A pedagogia romântica pretende saltar etapas e concentrar-se naquela que é
menos controlável e, por isso, de avaliação pedagógica mais difícil. A única
preocupação é a da aprendizagem aplicada. Ainda o aluno não percebeu a fórmula
da proporcionalidade directa e já lhe perguntam «será que os impostos
proporcionais são justos?» O pobre estudante não percebeu ainda a semelhança
entre o exemplo da compra de batatas e o da distância percorrida pelo automóvel
e já gostariam de lhe pedir um ensaio escrito sobre as suas «experiências
matemáticas significativas».
Mais uma vez, centrando tudo na compreensão
aplicada, descurando e desprezando a formação de base, subordinando tudo a
metas grandiosas incontroláveis, os teóricos eduqueses deixam os alunos
a navegar num mar de indefinições. Parafraseando um humorista, não dão tempo
aos estudantes para aprender factos, pois ocupam-nos demasiado em raciocinar
sobre eles...
Como resultado, os alunos não assimilam
padrões de raciocínio, não têm tempo para estabelecer analogias nem deduzir
regras lógicas de aplicação mais geral. A capacidade de resolução de problemas
nunca se faz com problemas dispersos e
diversos, sem paralelos que levem a perceber o esqueleto dos métodos de ataque
e de resolução. O raciocínio de aplicação mais geral desenvolve-se através do
treino de casos concretos que apresentam características comuns.
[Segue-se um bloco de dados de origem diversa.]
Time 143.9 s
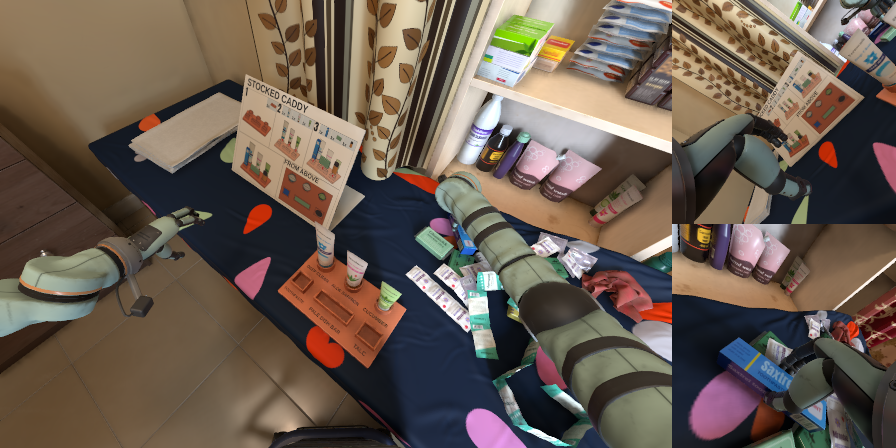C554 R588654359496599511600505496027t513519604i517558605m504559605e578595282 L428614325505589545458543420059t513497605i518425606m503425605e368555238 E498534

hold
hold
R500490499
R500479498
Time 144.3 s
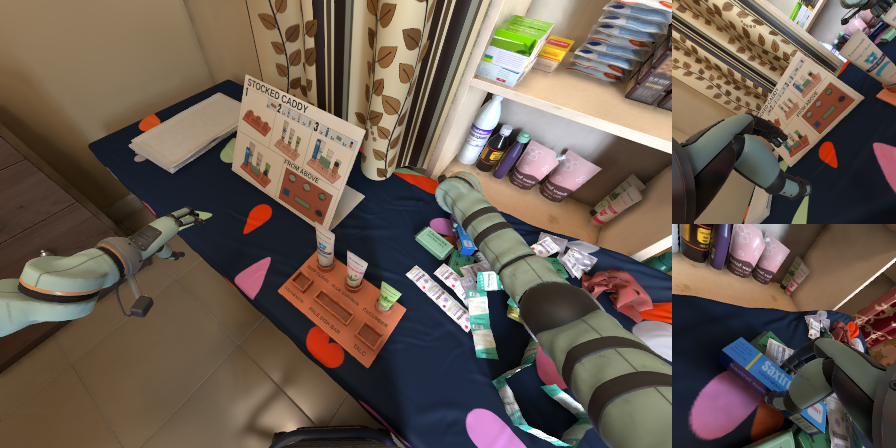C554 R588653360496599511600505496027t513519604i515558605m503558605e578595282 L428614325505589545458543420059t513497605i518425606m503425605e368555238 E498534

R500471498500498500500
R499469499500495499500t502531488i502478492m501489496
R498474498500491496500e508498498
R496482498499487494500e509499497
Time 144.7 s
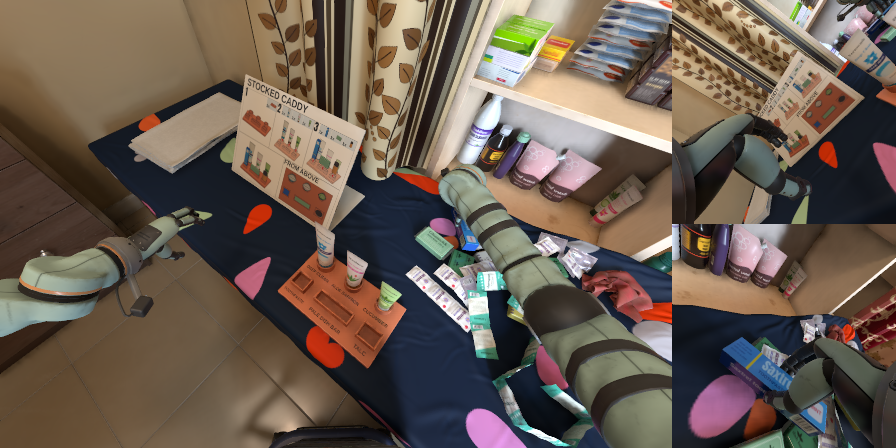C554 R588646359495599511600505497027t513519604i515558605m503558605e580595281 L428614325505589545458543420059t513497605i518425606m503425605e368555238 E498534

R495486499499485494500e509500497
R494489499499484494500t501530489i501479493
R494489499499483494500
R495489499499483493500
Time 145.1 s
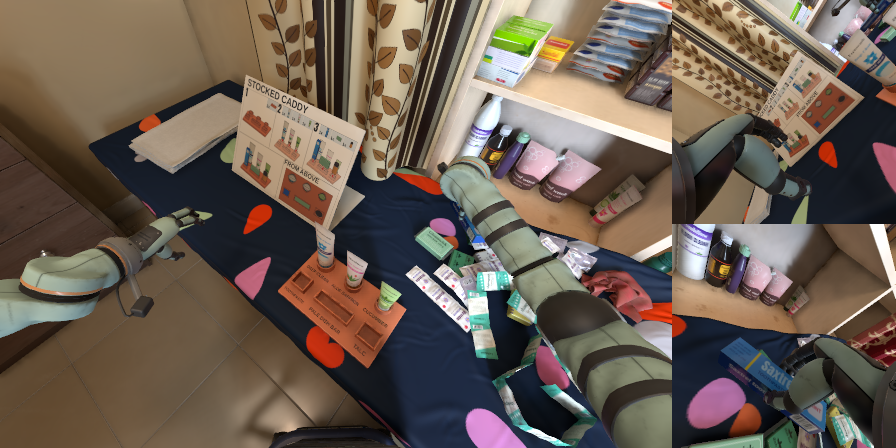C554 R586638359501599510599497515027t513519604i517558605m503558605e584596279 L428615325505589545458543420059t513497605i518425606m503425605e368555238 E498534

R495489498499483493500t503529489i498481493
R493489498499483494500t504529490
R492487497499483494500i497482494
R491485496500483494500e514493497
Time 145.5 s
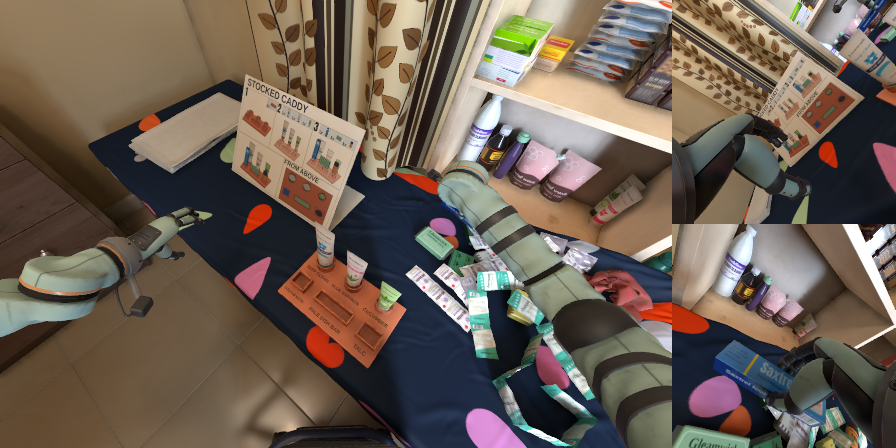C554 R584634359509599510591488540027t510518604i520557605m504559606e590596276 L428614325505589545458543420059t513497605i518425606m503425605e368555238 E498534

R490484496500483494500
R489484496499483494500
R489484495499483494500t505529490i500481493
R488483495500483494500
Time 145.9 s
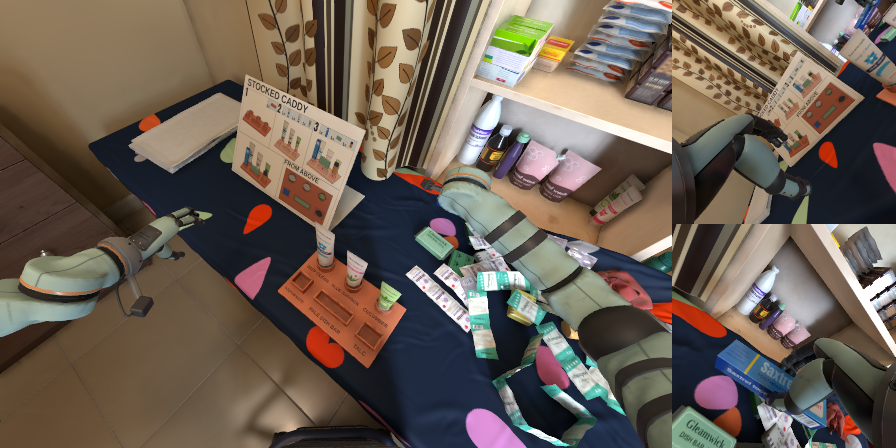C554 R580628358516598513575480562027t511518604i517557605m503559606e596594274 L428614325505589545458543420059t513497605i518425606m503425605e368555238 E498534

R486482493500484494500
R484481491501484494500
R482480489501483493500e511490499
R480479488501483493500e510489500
Saltando etapas e apresentando aos alunos
problemas onde estes não vêem qualquer padrão de abordagem, mas apenas um
emaranhado de caminhos, não é possível desenvolver o raciocínio. Os estudantes refugiam-se então naquilo que
lhes parece mais seguro: memorizar algumas regras e rotinas. Com o combate
cego à memorização e à mecanização produz-se precisamente o contrário do que se
diz pretender.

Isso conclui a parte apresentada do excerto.